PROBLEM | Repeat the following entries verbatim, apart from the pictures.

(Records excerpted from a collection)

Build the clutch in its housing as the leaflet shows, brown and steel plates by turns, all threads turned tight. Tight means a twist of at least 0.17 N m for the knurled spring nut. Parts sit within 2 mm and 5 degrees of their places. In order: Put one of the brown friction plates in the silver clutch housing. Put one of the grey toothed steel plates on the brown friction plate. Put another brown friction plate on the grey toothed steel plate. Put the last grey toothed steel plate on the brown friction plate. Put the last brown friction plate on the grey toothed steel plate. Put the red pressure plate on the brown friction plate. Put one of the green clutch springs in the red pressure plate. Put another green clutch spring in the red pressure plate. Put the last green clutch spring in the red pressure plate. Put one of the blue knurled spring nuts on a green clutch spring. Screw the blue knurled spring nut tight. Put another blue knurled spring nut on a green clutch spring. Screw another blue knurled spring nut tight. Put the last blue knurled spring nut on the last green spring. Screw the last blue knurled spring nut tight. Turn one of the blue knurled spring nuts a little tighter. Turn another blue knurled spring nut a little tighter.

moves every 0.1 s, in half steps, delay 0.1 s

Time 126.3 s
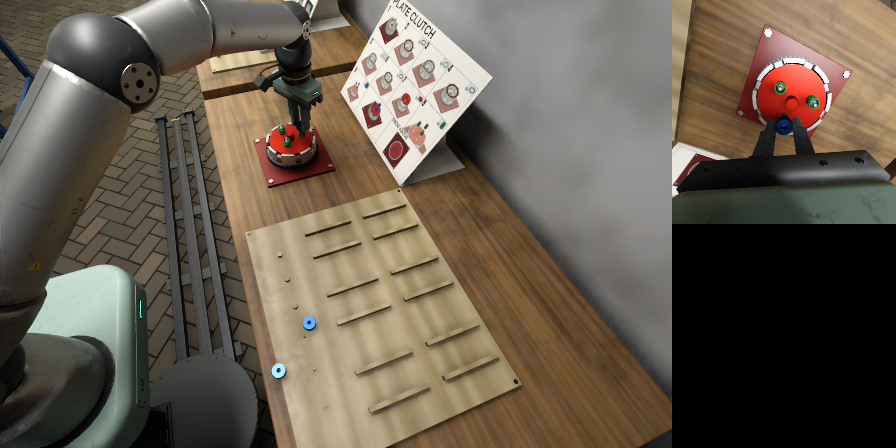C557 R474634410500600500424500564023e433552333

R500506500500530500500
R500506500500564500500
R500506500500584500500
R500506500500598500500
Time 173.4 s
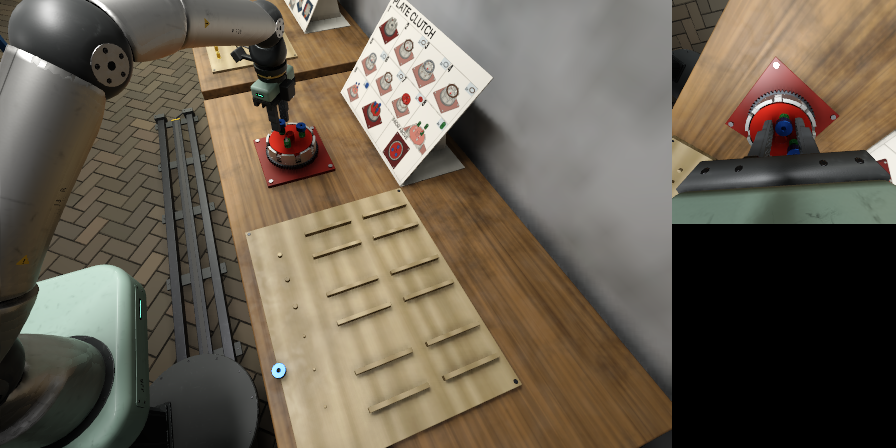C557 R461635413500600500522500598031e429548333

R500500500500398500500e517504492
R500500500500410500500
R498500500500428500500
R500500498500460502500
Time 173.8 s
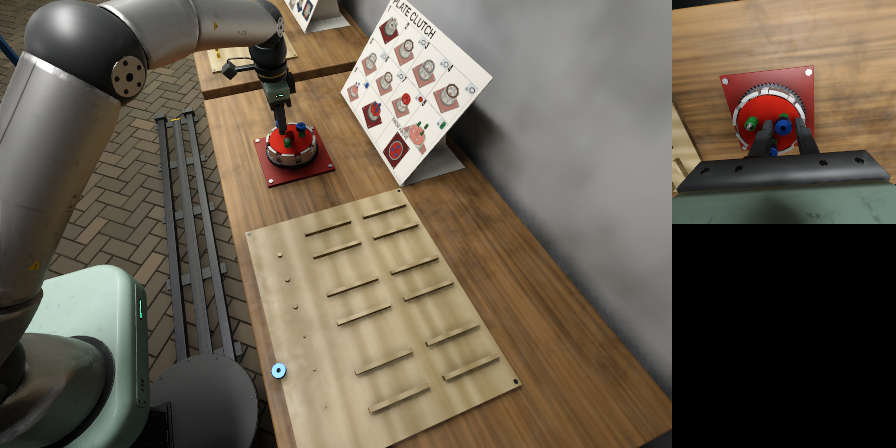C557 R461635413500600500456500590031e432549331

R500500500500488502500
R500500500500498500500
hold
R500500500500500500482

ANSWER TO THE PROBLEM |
Build the clutch in its housing as the leaflet shows, brown and steel plates by turns, all threads turned tight. Tight means a twist of at least 0.17 N m for the knurled spring nut. Parts sit within 2 mm and 5 degrees of their places. In order: Put one of the brown friction plates in the silver clutch housing. Put one of the grey toothed steel plates on the brown friction plate. Put another brown friction plate on the grey toothed steel plate. Put the last grey toothed steel plate on the brown friction plate. Put the last brown friction plate on the grey toothed steel plate. Put the red pressure plate on the brown friction plate. Put one of the green clutch springs in the red pressure plate. Put another green clutch spring in the red pressure plate. Put the last green clutch spring in the red pressure plate. Put one of the blue knurled spring nuts on a green clutch spring. Screw the blue knurled spring nut tight. Put another blue knurled spring nut on a green clutch spring. Screw another blue knurled spring nut tight. Put the last blue knurled spring nut on the last green spring. Screw the last blue knurled spring nut tight. Turn one of the blue knurled spring nuts a little tighter. Turn another blue knurled spring nut a little tighter.

moves every 0.1 s, in half steps, delay 0.1 s

Time 126.3 s
C557 R474634410500600500424500564023e433552333

R500506500500530500500
R500506500500564500500
R500506500500584500500
R500506500500598500500
Time 173.4 s
C557 R461635413500600500522500598031e429548333

R500500500500398500500e517504492
R500500500500410500500
R498500500500428500500
R500500498500460502500
Time 173.8 s
C557 R461635413500600500456500590031e432549331

R500500500500488502500
R500500500500498500500
hold
R500500500500500500482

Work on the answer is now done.